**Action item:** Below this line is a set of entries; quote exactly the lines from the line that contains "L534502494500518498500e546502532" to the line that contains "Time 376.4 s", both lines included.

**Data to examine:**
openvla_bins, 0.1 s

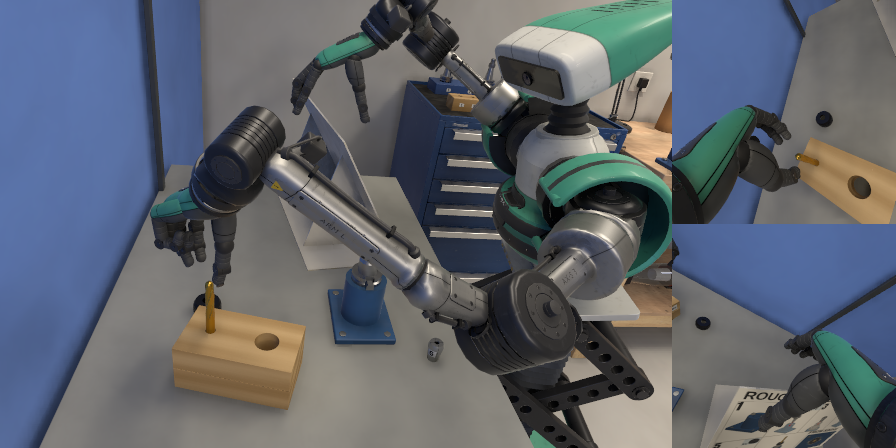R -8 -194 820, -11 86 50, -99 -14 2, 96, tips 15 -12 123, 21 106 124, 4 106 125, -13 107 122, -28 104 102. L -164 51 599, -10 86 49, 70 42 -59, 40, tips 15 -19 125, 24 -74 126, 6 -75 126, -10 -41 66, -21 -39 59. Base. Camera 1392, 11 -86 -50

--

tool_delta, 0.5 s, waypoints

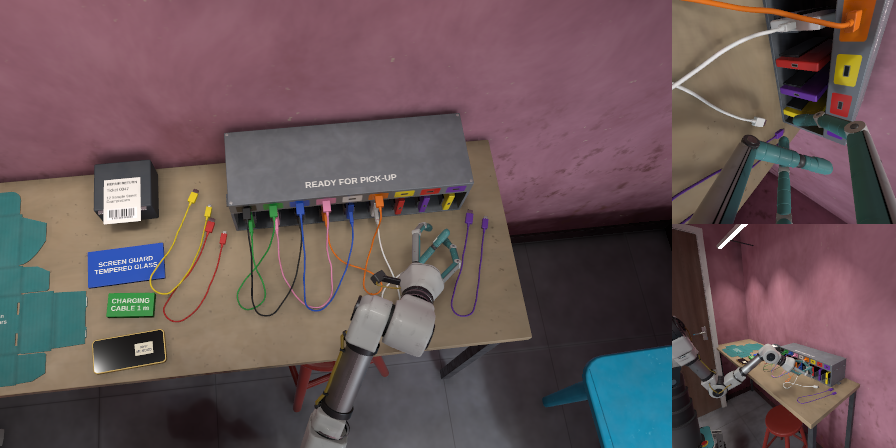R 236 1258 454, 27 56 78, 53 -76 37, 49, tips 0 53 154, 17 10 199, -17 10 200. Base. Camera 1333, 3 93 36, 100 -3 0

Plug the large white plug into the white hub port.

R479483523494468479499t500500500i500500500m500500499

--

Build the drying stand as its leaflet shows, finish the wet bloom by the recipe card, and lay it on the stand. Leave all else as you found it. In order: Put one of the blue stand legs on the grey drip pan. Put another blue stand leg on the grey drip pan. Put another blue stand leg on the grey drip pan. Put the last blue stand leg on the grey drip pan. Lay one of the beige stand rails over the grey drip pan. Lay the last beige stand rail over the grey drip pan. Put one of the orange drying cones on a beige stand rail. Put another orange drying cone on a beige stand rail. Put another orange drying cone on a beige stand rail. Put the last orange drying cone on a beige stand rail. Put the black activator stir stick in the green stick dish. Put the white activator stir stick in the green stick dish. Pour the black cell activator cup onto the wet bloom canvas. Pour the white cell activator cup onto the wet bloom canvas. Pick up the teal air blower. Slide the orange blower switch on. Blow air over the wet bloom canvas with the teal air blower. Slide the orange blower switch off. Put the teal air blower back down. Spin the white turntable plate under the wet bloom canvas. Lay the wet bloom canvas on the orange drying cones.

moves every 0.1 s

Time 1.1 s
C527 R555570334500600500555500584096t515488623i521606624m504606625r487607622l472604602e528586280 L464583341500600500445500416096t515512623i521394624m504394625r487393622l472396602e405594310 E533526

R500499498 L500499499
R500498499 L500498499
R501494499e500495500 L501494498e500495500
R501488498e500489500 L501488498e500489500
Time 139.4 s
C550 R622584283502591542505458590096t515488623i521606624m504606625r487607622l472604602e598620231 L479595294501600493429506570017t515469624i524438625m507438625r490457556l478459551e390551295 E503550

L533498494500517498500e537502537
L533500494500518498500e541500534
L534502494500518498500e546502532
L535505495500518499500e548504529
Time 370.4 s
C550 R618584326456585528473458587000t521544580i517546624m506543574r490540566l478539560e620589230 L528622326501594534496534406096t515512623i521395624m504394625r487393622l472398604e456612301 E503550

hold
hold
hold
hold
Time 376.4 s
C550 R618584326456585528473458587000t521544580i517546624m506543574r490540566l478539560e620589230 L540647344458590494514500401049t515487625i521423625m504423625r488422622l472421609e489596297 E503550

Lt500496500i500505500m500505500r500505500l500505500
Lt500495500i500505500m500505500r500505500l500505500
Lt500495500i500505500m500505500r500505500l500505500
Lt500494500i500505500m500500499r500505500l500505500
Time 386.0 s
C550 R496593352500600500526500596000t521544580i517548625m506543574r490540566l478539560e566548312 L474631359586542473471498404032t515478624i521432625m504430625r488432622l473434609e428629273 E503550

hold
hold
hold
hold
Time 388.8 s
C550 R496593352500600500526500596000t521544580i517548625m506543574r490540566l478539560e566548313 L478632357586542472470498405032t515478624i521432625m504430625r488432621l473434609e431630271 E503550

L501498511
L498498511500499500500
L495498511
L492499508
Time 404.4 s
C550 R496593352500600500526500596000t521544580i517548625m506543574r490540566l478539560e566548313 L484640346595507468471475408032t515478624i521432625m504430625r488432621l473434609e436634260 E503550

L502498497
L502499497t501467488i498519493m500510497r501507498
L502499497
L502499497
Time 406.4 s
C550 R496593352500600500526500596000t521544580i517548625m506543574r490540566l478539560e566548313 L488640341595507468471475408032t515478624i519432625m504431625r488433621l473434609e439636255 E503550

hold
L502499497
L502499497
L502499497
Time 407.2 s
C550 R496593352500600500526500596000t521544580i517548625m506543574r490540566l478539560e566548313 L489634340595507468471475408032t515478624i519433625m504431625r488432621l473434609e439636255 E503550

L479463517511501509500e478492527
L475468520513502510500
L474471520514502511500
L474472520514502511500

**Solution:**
L534502494500518498500e546502532
L535505495500518499500e548504529
Time 370.4 s
C550 R618584326456585528473458587000t521544580i517546624m506543574r490540566l478539560e620589230 L528622326501594534496534406096t515512623i521395624m504394625r487393622l472398604e456612301 E503550

hold
hold
hold
hold
Time 376.4 s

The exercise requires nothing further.